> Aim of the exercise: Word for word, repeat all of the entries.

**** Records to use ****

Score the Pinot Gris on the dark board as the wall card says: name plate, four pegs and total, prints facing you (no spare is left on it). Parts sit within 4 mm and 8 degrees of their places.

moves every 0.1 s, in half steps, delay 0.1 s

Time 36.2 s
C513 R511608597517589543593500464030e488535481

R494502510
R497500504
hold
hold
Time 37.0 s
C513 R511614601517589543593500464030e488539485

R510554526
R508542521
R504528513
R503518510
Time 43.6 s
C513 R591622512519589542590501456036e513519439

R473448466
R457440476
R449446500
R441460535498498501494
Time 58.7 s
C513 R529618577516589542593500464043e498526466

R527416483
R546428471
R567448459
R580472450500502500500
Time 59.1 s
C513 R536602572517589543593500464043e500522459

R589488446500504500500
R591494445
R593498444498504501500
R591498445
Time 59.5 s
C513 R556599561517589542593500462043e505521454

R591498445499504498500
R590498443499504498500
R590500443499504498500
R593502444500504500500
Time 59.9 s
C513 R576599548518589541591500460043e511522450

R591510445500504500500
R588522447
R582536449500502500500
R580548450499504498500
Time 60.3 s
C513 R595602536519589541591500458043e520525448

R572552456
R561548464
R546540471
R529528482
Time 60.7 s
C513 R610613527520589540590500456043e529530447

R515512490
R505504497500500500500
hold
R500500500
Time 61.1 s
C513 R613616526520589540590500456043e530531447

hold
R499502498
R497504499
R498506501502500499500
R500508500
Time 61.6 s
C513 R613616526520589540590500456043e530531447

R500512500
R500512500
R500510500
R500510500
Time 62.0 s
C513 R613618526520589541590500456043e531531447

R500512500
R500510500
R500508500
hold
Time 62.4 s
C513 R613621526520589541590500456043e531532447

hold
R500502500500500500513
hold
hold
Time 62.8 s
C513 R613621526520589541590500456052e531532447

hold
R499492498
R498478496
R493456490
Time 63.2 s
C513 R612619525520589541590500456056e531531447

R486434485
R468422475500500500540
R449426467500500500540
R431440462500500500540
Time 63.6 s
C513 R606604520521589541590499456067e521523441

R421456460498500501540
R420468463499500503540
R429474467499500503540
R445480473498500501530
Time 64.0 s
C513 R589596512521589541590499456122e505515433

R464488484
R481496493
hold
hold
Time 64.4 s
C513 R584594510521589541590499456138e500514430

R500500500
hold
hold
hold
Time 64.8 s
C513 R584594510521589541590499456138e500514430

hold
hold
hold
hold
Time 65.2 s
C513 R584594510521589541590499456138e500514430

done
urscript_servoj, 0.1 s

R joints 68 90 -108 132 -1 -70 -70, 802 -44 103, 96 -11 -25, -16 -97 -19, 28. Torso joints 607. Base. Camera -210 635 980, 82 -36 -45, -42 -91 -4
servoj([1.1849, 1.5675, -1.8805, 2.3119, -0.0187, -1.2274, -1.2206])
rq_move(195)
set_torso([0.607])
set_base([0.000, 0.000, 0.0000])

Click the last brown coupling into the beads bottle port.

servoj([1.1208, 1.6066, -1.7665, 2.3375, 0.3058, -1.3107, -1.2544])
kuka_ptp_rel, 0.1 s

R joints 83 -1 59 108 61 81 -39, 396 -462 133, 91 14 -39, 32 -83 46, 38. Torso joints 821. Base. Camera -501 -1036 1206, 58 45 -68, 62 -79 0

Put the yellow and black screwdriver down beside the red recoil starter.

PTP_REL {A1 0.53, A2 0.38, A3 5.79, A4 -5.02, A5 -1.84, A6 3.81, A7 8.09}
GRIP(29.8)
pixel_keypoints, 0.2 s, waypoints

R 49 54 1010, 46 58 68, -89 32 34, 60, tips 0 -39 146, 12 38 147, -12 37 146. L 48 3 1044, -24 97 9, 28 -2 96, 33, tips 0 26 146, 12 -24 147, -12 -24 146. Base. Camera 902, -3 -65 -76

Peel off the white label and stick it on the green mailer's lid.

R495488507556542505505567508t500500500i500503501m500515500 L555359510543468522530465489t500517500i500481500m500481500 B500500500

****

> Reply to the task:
Score the Pinot Gris on the dark board as the wall card says: name plate, four pegs and total, prints facing you (no spare is left on it). Parts sit within 4 mm and 8 degrees of their places.

moves every 0.1 s, in half steps, delay 0.1 s

Time 36.2 s
C513 R511608597517589543593500464030e488535481

R494502510
R497500504
hold
hold
Time 37.0 s
C513 R511614601517589543593500464030e488539485

R510554526
R508542521
R504528513
R503518510
Time 43.6 s
C513 R591622512519589542590501456036e513519439

R473448466
R457440476
R449446500
R441460535498498501494
Time 58.7 s
C513 R529618577516589542593500464043e498526466

R527416483
R546428471
R567448459
R580472450500502500500
Time 59.1 s
C513 R536602572517589543593500464043e500522459

R589488446500504500500
R591494445
R593498444498504501500
R591498445
Time 59.5 s
C513 R556599561517589542593500462043e505521454

R591498445499504498500
R590498443499504498500
R590500443499504498500
R593502444500504500500
Time 59.9 s
C513 R576599548518589541591500460043e511522450

R591510445500504500500
R588522447
R582536449500502500500
R580548450499504498500
Time 60.3 s
C513 R595602536519589541591500458043e520525448

R572552456
R561548464
R546540471
R529528482
Time 60.7 s
C513 R610613527520589540590500456043e529530447

R515512490
R505504497500500500500
hold
R500500500
Time 61.1 s
C513 R613616526520589540590500456043e530531447

hold
R499502498
R497504499
R498506501502500499500
R500508500
Time 61.6 s
C513 R613616526520589540590500456043e530531447

R500512500
R500512500
R500510500
R500510500
Time 62.0 s
C513 R613618526520589541590500456043e531531447

R500512500
R500510500
R500508500
hold
Time 62.4 s
C513 R613621526520589541590500456043e531532447

hold
R500502500500500500513
hold
hold
Time 62.8 s
C513 R613621526520589541590500456052e531532447

hold
R499492498
R498478496
R493456490
Time 63.2 s
C513 R612619525520589541590500456056e531531447

R486434485
R468422475500500500540
R449426467500500500540
R431440462500500500540
Time 63.6 s
C513 R606604520521589541590499456067e521523441

R421456460498500501540
R420468463499500503540
R429474467499500503540
R445480473498500501530
Time 64.0 s
C513 R589596512521589541590499456122e505515433

R464488484
R481496493
hold
hold
Time 64.4 s
C513 R584594510521589541590499456138e500514430

R500500500
hold
hold
hold
Time 64.8 s
C513 R584594510521589541590499456138e500514430

hold
hold
hold
hold
Time 65.2 s
C513 R584594510521589541590499456138e500514430

done
urscript_servoj, 0.1 s

R joints 68 90 -108 132 -1 -70 -70, 802 -44 103, 96 -11 -25, -16 -97 -19, 28. Torso joints 607. Base. Camera -210 635 980, 82 -36 -45, -42 -91 -4
servoj([1.1849, 1.5675, -1.8805, 2.3119, -0.0187, -1.2274, -1.2206])
rq_move(195)
set_torso([0.607])
set_base([0.000, 0.000, 0.0000])

Click the last brown coupling into the beads bottle port.

servoj([1.1208, 1.6066, -1.7665, 2.3375, 0.3058, -1.3107, -1.2544])
kuka_ptp_rel, 0.1 s

R joints 83 -1 59 108 61 81 -39, 396 -462 133, 91 14 -39, 32 -83 46, 38. Torso joints 821. Base. Camera -501 -1036 1206, 58 45 -68, 62 -79 0

Put the yellow and black screwdriver down beside the red recoil starter.

PTP_REL {A1 0.53, A2 0.38, A3 5.79, A4 -5.02, A5 -1.84, A6 3.81, A7 8.09}
GRIP(29.8)
pixel_keypoints, 0.2 s, waypoints

R 49 54 1010, 46 58 68, -89 32 34, 60, tips 0 -39 146, 12 38 147, -12 37 146. L 48 3 1044, -24 97 9, 28 -2 96, 33, tips 0 26 146, 12 -24 147, -12 -24 146. Base. Camera 902, -3 -65 -76

Peel off the white label and stick it on the green mailer's lid.

R495488507556542505505567508t500500500i500503501m500515500 L555359510543468522530465489t500517500i500481500m500481500 B500500500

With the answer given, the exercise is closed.